Bertram Otto Bardenhewer (Mönchengladbach, 16 March 1851 - Munich, 23 March 1935) was a German Catholic patrologist. His Geschichte der altkirchlichen Literatur is a standard work, re-issued in 2008. For Bardenhewer, a patrologist was not a literary historian of the Church Fathers, but a historian of dogmatic definitions.

==Life==
He was born the son of a legal advisor and the grandson of a notary.

He was educated at the University of Bonn (Ph.D., 1873) and University of Würzburg. He became a Catholic priest in 1875. In 1879, he became privat-docent of theology at the Ludwig-Maximilians-Universität München. In 1884, he accepted a call to the University of Münster as professor of Old Testament.
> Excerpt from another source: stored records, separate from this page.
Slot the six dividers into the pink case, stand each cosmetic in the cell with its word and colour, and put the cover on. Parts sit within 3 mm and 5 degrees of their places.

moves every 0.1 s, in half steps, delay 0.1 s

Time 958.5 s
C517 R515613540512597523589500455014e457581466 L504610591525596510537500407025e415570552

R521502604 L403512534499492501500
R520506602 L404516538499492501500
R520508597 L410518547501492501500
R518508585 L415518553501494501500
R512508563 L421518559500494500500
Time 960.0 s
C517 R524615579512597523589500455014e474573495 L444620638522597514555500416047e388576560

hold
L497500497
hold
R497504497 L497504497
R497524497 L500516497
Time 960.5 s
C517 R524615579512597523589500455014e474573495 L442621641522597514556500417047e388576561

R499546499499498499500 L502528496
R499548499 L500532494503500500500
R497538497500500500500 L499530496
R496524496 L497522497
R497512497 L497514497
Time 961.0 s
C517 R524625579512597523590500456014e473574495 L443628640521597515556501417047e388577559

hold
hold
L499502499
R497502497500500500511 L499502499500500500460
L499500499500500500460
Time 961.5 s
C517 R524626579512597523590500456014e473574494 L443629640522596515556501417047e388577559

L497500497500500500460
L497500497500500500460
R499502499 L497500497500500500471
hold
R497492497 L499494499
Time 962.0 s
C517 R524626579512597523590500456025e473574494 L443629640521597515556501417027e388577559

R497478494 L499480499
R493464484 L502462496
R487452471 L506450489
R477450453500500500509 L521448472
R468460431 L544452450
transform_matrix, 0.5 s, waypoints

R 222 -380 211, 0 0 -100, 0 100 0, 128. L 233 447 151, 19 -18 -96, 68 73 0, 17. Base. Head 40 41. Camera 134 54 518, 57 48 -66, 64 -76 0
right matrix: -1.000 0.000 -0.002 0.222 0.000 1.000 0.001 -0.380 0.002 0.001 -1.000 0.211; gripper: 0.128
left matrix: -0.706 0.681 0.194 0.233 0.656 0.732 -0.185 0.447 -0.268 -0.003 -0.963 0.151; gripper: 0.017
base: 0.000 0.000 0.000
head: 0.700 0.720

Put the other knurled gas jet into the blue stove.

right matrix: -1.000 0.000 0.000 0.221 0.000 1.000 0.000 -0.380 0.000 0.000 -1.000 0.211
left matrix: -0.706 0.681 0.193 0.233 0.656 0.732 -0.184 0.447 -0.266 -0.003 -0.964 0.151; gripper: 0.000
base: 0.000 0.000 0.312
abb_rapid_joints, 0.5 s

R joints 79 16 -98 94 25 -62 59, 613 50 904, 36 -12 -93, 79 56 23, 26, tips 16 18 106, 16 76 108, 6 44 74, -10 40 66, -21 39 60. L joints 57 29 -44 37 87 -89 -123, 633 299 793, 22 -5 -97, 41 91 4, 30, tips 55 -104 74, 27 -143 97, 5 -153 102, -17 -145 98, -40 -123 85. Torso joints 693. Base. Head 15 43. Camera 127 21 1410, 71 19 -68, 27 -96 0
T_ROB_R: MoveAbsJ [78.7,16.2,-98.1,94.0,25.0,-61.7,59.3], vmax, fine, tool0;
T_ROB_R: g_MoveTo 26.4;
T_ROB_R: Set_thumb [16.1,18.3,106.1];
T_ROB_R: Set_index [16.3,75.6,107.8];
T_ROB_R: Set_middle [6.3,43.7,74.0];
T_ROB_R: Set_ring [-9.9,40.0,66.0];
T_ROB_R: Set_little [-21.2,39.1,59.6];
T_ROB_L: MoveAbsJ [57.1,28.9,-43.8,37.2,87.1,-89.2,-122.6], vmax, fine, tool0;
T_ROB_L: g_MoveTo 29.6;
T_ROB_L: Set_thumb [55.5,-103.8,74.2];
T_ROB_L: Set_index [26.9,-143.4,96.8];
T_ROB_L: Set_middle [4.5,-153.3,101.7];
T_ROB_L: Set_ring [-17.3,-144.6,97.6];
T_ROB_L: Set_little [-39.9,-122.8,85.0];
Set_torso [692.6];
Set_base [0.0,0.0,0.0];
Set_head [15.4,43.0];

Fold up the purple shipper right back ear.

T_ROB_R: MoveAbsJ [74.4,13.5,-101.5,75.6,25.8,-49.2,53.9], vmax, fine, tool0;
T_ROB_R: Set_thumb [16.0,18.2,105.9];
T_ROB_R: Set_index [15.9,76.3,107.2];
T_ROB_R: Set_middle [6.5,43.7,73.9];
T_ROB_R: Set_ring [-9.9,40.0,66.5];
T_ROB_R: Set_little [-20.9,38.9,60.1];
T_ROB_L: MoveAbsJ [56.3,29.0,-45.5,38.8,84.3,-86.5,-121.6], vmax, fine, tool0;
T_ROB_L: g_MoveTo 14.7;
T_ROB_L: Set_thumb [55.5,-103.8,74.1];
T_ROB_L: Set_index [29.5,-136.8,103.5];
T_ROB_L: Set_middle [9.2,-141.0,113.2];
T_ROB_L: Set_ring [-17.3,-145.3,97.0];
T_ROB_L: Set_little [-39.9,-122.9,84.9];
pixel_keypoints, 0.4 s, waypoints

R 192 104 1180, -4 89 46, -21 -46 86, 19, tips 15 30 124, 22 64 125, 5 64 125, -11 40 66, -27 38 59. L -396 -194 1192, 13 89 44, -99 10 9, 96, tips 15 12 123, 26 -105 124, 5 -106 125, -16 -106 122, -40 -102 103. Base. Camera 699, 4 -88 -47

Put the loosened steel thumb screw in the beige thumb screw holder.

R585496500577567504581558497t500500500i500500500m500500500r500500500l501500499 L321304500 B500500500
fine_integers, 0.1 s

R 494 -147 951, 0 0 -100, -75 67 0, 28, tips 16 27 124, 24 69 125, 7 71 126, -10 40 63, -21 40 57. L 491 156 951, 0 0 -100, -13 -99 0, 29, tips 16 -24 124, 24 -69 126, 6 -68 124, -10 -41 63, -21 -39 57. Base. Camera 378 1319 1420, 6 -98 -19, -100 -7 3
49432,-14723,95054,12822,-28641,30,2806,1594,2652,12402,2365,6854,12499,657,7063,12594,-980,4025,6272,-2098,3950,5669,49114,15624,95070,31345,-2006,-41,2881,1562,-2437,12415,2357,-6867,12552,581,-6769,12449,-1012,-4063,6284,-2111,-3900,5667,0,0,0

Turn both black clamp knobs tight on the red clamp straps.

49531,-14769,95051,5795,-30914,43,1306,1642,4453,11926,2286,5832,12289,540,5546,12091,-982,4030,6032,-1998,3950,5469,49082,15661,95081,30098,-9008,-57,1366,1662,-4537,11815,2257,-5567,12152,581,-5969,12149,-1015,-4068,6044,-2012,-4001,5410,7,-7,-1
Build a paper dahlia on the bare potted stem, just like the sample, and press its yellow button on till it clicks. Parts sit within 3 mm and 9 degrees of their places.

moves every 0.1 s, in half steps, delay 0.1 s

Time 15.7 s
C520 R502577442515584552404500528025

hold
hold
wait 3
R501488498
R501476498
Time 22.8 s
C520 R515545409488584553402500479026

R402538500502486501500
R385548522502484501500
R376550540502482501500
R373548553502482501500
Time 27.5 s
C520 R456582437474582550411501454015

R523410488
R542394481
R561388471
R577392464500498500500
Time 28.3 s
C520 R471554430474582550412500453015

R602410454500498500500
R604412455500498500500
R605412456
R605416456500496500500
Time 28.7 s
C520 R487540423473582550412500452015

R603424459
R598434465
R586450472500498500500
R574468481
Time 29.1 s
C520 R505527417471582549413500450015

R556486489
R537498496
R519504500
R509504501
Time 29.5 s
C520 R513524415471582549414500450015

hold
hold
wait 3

Two years later he returned to the Ludwig-Maximilians-Universität München, as a professor for New Testament exegesis and Biblical hermeneutics, a position he held until 1924.

==Works==
- Hermetis Trismegisti qui apud Arabes fertur de castigatione animæ libellus (Bonn, 1873)
- Des heiligen Hippolytus von Rom Kommentar zum Buche Daniel (Freiburg, 1877)
- Polychronius, Bruder Theodors von Mopsuestia and Bischof von Apamea (1879)
- Die pseudo-aristotelische Schrift über die reine Gute, bekannt unter dem Namen "Liber de Causis" (1882)
- Patrologie (1894)
- Geschichte der altkirchlichen Literatur (5 vols., 1902 to 1932).